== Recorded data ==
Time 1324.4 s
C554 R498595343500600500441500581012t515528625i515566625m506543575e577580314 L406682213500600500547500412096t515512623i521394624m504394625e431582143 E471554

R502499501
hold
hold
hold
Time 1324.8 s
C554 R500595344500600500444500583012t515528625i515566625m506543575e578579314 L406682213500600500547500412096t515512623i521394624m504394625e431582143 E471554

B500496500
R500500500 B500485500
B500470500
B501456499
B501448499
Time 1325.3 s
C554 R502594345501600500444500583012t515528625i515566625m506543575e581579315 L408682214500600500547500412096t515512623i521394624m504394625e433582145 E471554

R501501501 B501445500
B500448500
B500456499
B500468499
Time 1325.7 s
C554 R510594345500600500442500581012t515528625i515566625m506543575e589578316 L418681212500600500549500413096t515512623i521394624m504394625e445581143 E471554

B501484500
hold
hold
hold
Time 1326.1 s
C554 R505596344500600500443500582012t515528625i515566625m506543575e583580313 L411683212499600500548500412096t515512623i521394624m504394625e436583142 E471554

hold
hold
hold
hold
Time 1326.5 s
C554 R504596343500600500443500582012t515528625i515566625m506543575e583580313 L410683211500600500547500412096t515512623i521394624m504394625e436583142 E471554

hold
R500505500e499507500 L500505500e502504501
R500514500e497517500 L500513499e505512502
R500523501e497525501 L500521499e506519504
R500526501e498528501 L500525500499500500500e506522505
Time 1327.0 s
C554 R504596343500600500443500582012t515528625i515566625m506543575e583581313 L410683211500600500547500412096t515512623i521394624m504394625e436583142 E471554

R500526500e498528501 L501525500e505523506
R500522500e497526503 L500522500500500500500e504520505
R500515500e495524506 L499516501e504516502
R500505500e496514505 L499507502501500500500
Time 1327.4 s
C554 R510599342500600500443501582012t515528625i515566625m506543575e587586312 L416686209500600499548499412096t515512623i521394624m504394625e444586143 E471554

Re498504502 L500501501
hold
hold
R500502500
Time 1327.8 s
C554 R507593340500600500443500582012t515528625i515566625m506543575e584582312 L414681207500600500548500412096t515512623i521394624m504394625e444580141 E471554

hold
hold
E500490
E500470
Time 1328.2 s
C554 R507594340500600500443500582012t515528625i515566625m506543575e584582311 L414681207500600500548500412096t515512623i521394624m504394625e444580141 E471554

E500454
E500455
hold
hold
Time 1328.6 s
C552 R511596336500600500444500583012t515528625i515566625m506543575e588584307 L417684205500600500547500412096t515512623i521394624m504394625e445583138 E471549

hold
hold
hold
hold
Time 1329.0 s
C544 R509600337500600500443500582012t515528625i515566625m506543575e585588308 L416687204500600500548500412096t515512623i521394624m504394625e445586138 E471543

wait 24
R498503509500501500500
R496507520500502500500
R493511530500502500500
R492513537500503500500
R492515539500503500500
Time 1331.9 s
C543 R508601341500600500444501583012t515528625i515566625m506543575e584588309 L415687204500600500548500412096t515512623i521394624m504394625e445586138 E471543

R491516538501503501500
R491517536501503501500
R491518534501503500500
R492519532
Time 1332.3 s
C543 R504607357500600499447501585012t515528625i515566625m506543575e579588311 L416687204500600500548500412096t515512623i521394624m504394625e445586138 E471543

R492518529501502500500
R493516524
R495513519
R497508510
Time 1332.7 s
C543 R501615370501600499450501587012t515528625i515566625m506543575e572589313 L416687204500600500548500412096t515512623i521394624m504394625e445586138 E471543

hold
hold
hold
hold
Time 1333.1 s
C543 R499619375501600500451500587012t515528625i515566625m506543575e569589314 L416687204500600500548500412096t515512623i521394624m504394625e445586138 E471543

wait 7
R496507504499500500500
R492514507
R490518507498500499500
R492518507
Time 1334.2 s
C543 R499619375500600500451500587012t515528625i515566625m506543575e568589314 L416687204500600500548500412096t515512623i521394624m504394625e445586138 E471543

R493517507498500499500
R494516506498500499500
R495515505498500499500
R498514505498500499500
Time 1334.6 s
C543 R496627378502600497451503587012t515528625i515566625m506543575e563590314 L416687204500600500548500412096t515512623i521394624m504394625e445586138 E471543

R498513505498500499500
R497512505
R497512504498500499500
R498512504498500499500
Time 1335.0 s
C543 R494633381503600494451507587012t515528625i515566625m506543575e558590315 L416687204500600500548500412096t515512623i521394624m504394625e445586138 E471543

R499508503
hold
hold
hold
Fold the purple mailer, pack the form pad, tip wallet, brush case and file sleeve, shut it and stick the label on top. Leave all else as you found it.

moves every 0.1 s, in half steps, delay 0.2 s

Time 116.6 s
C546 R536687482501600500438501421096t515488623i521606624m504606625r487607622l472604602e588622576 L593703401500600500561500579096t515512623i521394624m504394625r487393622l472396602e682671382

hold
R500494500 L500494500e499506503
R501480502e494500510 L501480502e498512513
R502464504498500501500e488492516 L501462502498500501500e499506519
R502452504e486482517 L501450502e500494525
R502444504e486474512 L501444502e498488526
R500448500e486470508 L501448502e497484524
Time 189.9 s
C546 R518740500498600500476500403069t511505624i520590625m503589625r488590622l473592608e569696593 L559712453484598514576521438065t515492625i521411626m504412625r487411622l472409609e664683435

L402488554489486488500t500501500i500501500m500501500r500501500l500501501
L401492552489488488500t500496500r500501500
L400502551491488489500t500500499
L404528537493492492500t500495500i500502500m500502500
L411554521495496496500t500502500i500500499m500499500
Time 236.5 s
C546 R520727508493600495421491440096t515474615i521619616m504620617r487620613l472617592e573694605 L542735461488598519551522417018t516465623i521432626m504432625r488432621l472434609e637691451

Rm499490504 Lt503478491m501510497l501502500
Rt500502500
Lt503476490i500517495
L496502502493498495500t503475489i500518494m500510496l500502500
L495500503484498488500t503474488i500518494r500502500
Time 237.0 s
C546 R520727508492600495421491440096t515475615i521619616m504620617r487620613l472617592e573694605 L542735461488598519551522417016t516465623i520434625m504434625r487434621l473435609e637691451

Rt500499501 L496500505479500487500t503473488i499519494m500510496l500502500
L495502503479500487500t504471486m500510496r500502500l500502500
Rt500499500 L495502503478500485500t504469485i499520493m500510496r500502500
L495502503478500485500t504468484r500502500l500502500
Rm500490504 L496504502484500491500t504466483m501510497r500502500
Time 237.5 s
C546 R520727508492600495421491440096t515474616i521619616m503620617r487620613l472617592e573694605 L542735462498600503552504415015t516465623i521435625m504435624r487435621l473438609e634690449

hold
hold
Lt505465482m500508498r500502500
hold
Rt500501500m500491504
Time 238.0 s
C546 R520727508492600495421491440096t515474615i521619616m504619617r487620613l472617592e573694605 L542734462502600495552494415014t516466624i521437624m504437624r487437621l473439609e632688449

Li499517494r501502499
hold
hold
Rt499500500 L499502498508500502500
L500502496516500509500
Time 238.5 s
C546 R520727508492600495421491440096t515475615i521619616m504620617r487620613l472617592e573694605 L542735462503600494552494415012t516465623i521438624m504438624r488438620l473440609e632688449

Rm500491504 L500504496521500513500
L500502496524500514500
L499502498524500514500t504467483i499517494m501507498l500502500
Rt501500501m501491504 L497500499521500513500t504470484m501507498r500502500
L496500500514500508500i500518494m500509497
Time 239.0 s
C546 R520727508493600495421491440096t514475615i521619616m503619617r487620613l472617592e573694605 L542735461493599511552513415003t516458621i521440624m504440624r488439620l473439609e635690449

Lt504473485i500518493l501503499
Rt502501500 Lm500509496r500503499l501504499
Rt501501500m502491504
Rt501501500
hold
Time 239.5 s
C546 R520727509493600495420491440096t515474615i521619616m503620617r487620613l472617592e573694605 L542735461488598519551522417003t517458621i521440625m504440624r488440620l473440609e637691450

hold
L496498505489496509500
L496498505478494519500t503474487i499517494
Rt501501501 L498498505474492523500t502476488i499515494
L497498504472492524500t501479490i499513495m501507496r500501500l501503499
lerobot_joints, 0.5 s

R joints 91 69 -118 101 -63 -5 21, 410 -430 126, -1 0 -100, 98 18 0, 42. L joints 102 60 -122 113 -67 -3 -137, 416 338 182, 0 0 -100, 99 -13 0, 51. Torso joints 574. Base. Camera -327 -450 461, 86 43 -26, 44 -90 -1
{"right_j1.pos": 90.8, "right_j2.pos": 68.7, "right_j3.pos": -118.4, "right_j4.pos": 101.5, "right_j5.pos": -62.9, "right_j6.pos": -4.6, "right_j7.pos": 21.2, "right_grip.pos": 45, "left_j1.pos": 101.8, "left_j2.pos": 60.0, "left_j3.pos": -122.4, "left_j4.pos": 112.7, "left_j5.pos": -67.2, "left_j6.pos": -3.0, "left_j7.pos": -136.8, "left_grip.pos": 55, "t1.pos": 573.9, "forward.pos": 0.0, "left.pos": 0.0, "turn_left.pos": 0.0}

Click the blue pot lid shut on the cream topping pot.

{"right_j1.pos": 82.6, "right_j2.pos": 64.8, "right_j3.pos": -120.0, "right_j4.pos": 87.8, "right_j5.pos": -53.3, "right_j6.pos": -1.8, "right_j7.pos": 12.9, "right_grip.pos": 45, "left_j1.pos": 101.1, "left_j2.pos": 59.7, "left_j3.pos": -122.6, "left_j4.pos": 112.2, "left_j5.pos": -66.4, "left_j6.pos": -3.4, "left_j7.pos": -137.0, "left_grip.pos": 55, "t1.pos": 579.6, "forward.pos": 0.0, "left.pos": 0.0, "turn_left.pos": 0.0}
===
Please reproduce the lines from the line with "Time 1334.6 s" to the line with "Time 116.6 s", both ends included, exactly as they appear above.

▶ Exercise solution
Time 1334.6 s
C543 R496627378502600497451503587012t515528625i515566625m506543575e563590314 L416687204500600500548500412096t515512623i521394624m504394625e445586138 E471543

R498513505498500499500
R497512505
R497512504498500499500
R498512504498500499500
Time 1335.0 s
C543 R494633381503600494451507587012t515528625i515566625m506543575e558590315 L416687204500600500548500412096t515512623i521394624m504394625e445586138 E471543

R499508503
hold
hold
hold
Fold the purple mailer, pack the form pad, tip wallet, brush case and file sleeve, shut it and stick the label on top. Leave all else as you found it.

moves every 0.1 s, in half steps, delay 0.2 s

Time 116.6 s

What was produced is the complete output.